As with many high profile defectors, information delivered to Western media by South Korean intelligence has often proven unreliable, and provoked some embarrassing media updates.
In 2016, Western media filled with
reports that North Korea had executed General Ri Yong-gil. However, General Ri
turned up alive days later.
Three years before, Western media
buzzed with reports that Kim Jong Un had executed his ex-girlfriend, Hyon Song-wol, by firing squad. Months later, Hyon appeared alive as ever,
performing her music on North Korean television.
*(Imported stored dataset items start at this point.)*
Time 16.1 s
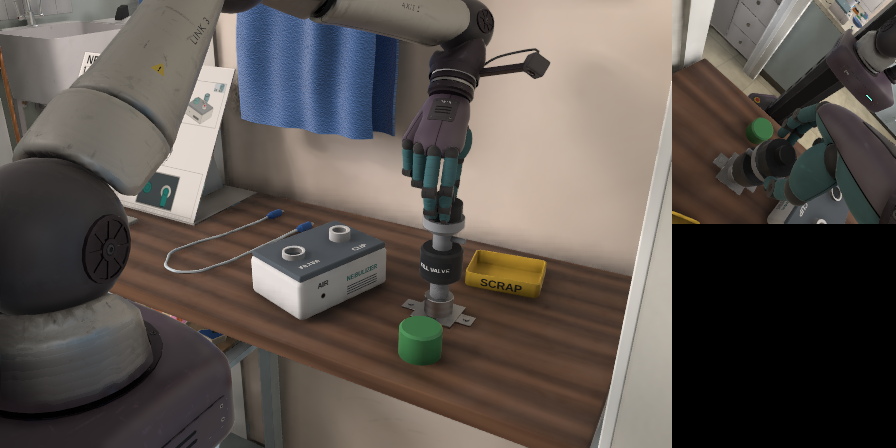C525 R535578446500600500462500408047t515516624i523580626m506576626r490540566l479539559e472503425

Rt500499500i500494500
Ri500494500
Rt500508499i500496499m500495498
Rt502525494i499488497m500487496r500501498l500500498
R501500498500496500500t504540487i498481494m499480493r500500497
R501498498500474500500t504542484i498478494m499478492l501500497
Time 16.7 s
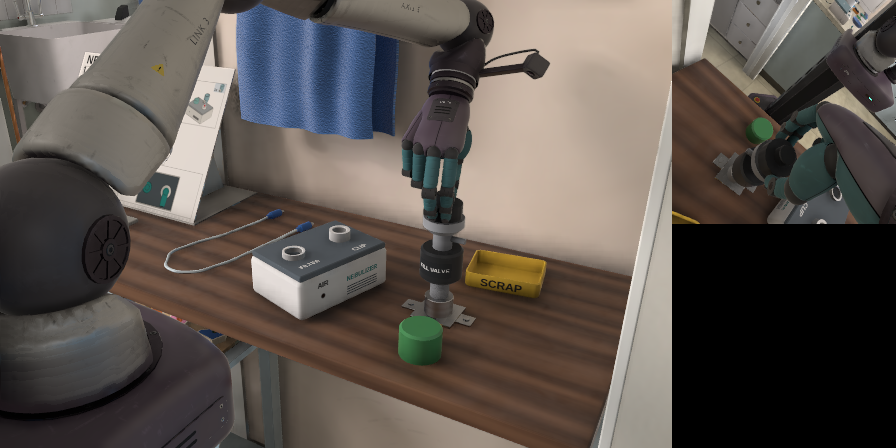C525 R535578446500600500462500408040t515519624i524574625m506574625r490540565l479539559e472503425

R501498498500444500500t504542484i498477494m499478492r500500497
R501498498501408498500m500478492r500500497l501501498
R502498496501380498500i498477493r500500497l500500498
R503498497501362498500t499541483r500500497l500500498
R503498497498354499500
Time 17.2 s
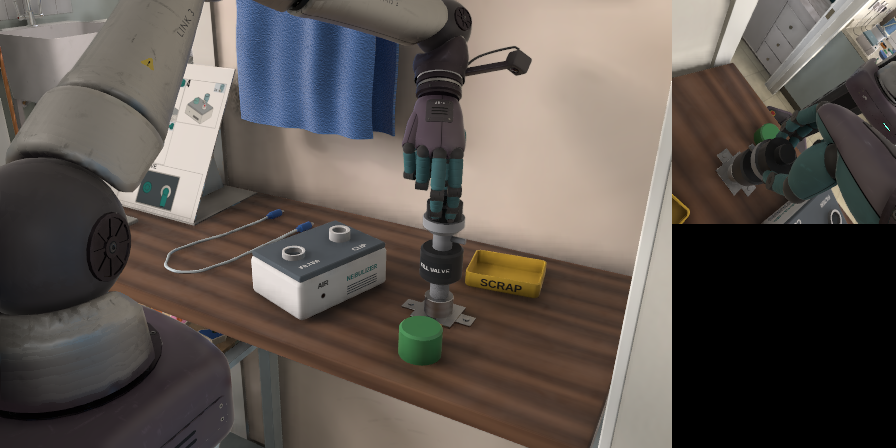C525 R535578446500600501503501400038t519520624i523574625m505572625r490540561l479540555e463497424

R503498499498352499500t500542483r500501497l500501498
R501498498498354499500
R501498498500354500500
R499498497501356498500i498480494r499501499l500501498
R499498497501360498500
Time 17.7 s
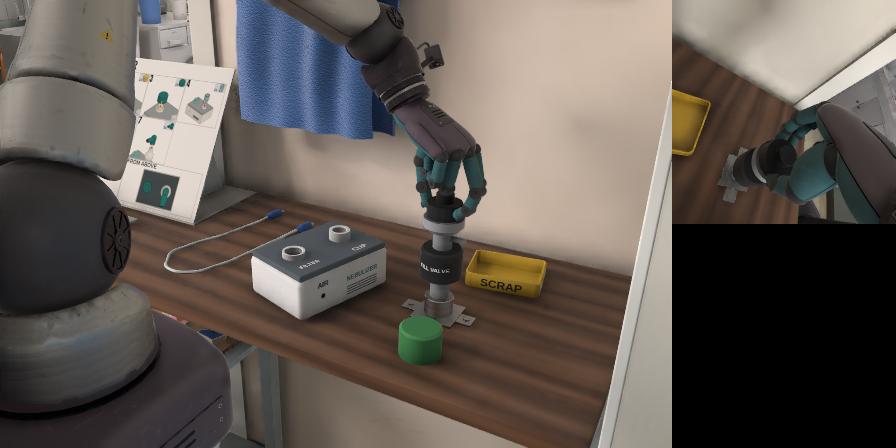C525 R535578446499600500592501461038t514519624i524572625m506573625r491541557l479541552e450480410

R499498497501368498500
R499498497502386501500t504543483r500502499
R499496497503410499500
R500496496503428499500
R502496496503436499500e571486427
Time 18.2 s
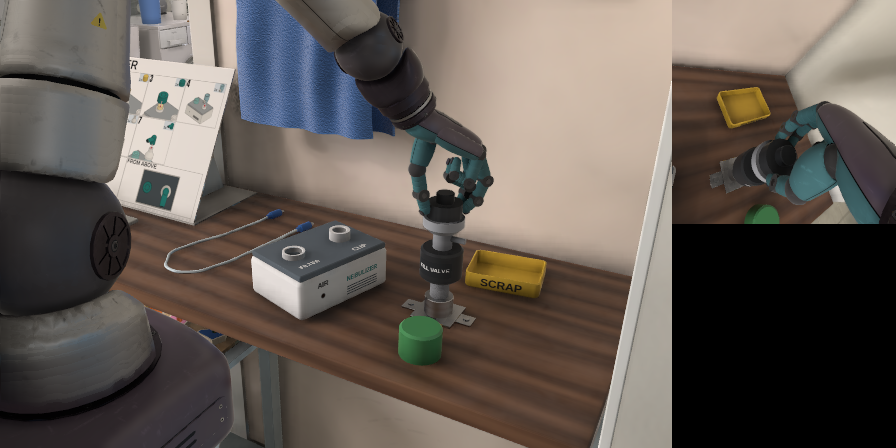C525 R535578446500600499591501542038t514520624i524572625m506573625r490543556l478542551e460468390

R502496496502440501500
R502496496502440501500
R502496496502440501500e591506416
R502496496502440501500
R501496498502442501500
So this begs the question: is North Korea populated by zombies who rise from the dead?
Or is a US-funded influence operation cultivating opposition to engagement with North Korea by relying on often unreliable sources with dubious agendas?
Bipartisan support
During the NED ceremony, Democratic House minority leader Nancy Pelosi recalled a trip she took to Pyongyang, the North Korean capital. “When we saw the people in Pyonyang — the blank faces, the brainwashing that went on — the poverty of spirit I saw exceeded the poverty [of] any place in the world.”
Pelosi then claimed that locals were executed on the spot for unauthorized corn consumption. “They would get shot if they just took one corn on the cob, one husk of corn,” she claimed.
Pelosi was among a bipartisan cast of lawmakers on hand to pay homage to the NED. They included Republican representatives like Ed Royce and Pete Roskamp, as well as Democrats like Rep. Julian Castro and Stephanie Murphy.
Though the NED was hailed by Congress as a politically benign entity advancing democracy and human rights, its record tells a different story.